Yes, a gas tax increase of 5 cents a gallon. Rockford Senator Dave Syverson, took to social media on Monday night to remind his constituents that “back door gas tax increase” was approved. So how does this work, according to Syverson, the back door gas tax is:
a tax at the wholesale level, which raises the retail price. This move will add approximately 5 cents a gallon. ($95 million total)
Yet another reason why this budget plan was wrong.
So, if you fill up a 20 gallon tank when you go to fill up, it will add a $1.00 on to the average fill up. If you fill your car. If you fill up once a week, this new back door tax will add about $52 to you gasoline bill, every year. Truck divers and transportation companies will notice it even more as their gas consumption levels are much higher. Those costs, of course will be passed on to the cost of good the consumer will pay.
* This new law is actually about ethanol blends, not “pure” gasoline.
Current state law taxes “gasohol” (10 percent ethanol blends) on only 80 percent of the sales price. Biodiesel and E85 (85 percent ethanol) are exempt from all sales taxes.
All three sales tax incentives were scheduled to expire on December 31, 2018. If no legislative action was taken by then, all three fuels would be taxed at 100 percent of sale price.
The new law accelerates the sunset of the gasohol tax break to July 1 of this year. So, from here on out, 10 percent gasohol blends are taxed at 100 percent of purchase price.
So, if you don’t use gasohol (E10), you won’t see any price increase.
According to the Department of Revenue, 4.6 billion gallons of gasoline were sold in Illinois last year, compared to 5.1 billion gallons of gasohol and 517 million gallons of E85. Thanks to an eagle-eyed commenter, I now realize I misread that particular chart. That’s the fuel blending amounts. Thanks!
* The new law also extends the total sales tax exemption on biodiesel and E85 through the end of 2023. The ag community understandably likes the idea of extending these exemptions…
“One of those being that the biodiesel sales tax incentive was extended until 2023,” said Mark Gebhards, Illinois Farm Bureau’s executive director of governmental affairs and commodities. “The E-85 sales tax incentive was extended as well until 2023.”
The revenue bill also included a sunset provision on the E-10 sales tax incentive.
“So that was the trade-off of giving up something that at least from the renewable fuel industry, they feel that E-10 is well on its way and didn’t need the incentive that was needed for E-85 and biodiesel,” Gebhards said.
* Meanwhile…
The city of Chicago may be able to end junk status on much of its debt—potentially saving $100 million or more in interest charges each year—thanks to a clause that was quietly tucked into the state’s new budget.

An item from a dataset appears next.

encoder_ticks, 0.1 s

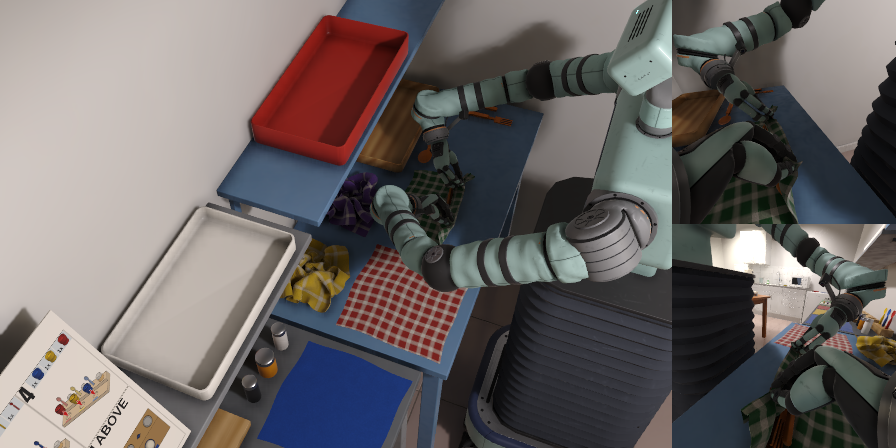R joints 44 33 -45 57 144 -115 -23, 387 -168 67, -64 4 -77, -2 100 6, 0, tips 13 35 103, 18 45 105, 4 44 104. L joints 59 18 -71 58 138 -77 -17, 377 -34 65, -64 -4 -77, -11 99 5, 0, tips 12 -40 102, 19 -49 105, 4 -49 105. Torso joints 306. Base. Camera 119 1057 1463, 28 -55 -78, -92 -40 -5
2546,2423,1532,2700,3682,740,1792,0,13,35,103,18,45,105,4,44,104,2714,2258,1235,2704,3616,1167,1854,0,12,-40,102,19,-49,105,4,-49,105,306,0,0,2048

The provision will allow home-rule entities such as Chicago to separate out money they get from the state from other receipts and use that dedicated revenue to pay for new debt, or to pay for retiring old debt.
The city now gets well over $1 billion from the state each year, including $630 million in sales taxes collected by the Illinois Department of Revenue on the city’s behalf, the $368 million city share of local income tax receipts, and $71 million in motor fuel taxes.
City officials hope the provision will allow them to save as much as 3 full percentage points—300 basis points—compared to what junk-level city general-obligation debt now costs. With more than $8 billion in outstanding general-obligation debt, the city would save $30 million a year on each $1 billion that could be refinanced, assuming it indeed can sell such “statutory lien” debt at the lower rates. […]
The Illinois Municipal League was aware of the provision and “didn’t have any issue with it,” according to Brad Cole, the league’s executive director. The provision mostly will affect Chicago, though some other large cities around the state could take advantage of the clause, he added.
* And…
Built into legislation that passed last week is a $293 million increase in the bonding capacity for the Metropolitan Pier & Exposition Authority. The agency maxed out its borrowing limit two years ago.
Despite a gargantuan long-term debt burden that totaled $3.7 billion as of June 2016, McPier officials plan to take advantage of the new line of credit immediately to change the way they pay for the 1,205-room Marriott Marquis hotel going up on the Near South Side convention campus.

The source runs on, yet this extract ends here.